Figure 14. Illustration of the porosity distribution set-up from case C to case H.

Table 1. Noise reduction for different radially non-uniform porosity distributions.

Table 2. Noise reduction for different axially non-uniform porosity distributions.

In general, noise reduction can be achieved with partially perforated designs, but their SPL decrease is not as prominent as a fully porous design. For different axial distributions, porosity is most effective in the upstream half-plane as there exists a previously discussed large-amplitude area for the unsteady loading, and dampening the pressure jump in this area can further affect the downstream loading through 3-D interactions. For case C, both upstream and downstream propagating noise is greatly attenuated, and the pressure jump distribution results with a tilted incident wake ($q=3$) are shown in figure 15. On the upstream half-vane, the amplitude of the unsteady loading is radially more uniform compared to the hard-vane result of case A in figure 12(a), and the phase distribution is also similar to that of the incident wake, as we might expect from the two aforementioned mechanisms. The porosity is not applied on the downstream half-vane, thus the pressure amplitude is less attenuated there. However, for case C, the discontinuity of porosity at the axial soft–hard junction may cause additional scattering of sound, which might be attributed to the abnormal increase of the amplitude of the unsteady loading in figure 15(a) near the junction. A continuous porosity distribution should eliminate such effects, and accordingly case F does achieve a slightly better noise reduction, although the averaged $\alpha _H$ is the same as in case C, and its open area on the leading half vane is actually smaller.
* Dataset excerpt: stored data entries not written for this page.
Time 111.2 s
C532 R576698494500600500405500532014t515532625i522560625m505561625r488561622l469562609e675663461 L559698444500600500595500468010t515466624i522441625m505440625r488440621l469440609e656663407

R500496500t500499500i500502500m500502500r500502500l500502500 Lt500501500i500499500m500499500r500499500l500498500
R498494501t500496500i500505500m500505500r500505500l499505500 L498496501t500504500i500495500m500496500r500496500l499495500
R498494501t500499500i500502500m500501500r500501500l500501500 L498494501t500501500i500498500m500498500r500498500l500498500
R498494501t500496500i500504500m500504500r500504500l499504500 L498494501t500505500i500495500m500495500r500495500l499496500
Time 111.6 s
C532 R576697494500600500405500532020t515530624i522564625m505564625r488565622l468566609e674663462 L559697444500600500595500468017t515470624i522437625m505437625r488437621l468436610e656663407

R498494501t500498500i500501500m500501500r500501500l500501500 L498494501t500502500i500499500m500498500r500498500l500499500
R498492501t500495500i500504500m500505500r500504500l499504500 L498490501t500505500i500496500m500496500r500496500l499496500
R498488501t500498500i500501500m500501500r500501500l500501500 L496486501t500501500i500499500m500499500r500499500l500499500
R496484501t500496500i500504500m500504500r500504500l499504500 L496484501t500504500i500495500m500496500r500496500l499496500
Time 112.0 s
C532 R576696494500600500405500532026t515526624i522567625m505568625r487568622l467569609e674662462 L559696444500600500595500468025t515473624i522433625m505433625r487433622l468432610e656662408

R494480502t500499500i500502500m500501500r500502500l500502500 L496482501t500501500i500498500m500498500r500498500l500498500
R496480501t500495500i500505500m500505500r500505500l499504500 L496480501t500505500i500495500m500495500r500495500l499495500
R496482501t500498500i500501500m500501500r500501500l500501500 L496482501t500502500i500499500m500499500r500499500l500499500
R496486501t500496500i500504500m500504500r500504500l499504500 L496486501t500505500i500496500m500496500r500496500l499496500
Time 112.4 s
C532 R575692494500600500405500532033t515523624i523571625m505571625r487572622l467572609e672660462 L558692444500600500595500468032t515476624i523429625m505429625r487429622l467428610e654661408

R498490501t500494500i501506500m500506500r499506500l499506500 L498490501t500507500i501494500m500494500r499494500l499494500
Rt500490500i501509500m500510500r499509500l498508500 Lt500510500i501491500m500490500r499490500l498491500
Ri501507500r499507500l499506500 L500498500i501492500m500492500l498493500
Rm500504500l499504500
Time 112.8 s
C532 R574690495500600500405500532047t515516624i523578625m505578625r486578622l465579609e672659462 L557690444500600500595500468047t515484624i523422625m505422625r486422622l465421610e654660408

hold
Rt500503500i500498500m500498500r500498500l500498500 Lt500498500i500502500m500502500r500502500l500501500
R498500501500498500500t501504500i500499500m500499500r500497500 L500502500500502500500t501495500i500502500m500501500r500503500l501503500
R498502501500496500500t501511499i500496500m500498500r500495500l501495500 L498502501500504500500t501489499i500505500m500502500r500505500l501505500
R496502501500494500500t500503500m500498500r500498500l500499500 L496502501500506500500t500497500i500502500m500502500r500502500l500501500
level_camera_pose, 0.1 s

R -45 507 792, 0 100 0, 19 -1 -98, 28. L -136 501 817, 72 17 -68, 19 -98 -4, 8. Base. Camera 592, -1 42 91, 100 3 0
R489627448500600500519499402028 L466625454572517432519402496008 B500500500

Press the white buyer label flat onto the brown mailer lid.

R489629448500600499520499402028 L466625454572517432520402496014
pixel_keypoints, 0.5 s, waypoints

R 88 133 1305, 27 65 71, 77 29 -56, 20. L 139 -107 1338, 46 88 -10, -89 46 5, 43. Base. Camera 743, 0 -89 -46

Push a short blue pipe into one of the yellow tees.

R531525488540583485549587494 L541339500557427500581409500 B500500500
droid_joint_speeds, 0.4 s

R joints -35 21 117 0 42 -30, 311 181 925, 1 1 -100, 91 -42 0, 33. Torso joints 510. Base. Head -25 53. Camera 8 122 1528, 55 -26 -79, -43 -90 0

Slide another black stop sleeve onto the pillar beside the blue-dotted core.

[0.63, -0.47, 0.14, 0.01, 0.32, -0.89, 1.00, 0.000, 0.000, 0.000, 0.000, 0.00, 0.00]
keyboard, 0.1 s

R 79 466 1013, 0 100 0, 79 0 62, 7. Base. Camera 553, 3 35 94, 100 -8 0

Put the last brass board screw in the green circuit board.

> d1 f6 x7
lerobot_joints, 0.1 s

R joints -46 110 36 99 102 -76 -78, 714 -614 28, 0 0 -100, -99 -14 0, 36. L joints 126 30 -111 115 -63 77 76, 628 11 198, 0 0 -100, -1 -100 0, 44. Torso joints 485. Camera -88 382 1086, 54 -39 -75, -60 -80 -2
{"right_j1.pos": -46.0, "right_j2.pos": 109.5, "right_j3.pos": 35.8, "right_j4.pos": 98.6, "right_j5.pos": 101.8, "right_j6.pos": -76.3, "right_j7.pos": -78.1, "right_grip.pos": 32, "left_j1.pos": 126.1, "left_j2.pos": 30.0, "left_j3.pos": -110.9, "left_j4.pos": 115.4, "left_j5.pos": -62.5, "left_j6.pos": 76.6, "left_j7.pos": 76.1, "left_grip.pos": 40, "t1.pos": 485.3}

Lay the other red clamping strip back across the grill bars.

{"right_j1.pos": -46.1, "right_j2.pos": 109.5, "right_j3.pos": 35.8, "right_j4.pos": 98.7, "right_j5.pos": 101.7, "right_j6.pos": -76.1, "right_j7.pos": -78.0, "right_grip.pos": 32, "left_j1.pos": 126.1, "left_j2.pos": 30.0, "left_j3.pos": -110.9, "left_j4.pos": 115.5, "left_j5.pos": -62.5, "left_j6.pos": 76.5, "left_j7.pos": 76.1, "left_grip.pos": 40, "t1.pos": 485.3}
Figure 15. Amplitude (a) and phase (b) distribution of the unsteady loading ${\rm \Delta} P_s$ for $q=3$, case C. Here, ${\rm \Delta} P_s$ is non-dimensionalized by $\rho _0 U^2 /2$, and the phase angle is restricted to $(-{\rm \pi},{\rm \pi} ]$.

In the second set, where porosity is radially varying, the noise reduction depends largely on the unsteady loading distribution in the hard-vane case. For an incident wake with $q=0$, there is an amplitude bump near the trailing edge in the hub and mid-span radial ranges, as illustrated in figure 16(a), and an obvious reduction in the propagating noise level is observed in cases G and H since the unsteady loading is dampened by the two mechanisms that we discussed before. However, for a tilted wake as with $q=3$, the radial wake periodicity itself is a major contributor to the intervention of the dipole sources at different radial positions, and will lead to the reduction of the far-field sound energy in hard-vane cases. A radially non-uniform porosity or impedance may undermine this effect, and the noise reduction results are unfavourable, with a mid-span distribution of porosity even increasing the upstream SPL.

Figure 16. Amplitude distribution of the unsteady loading ${\rm \Delta} P_s$ for (a) $q=0$, case A, (b) $q=0$, case J, and (c) $q=3$, case J. Here, ${\rm \Delta} P_s$ is non-dimensionalized by $\rho _0 U^2 /2$.

One of the differences between the partially perforated and the fully porous vane is that the intense influence from the porous part to the unperforated area is unattenuated. Therefore, the final distribution of the unsteady loading is still strongly coupled, and a partially applied porosity can change the pressure loading over the entire vane. The effects of the porosity could not be taken simply as reducing the pressure jump locally, thus there is no obvious trend to describe the final influences of a non-uniform porosity on the propagating sound energy. As shown in figures 16(a) and 16(b), a case H configuration not only reduces the pressure jump on the hub half-plane, but also changes the distribution of the unsteady loading on the tip half-plane, and this effect is more obvious for the $q=3$ case if we compare figures 16(c) and  12(a).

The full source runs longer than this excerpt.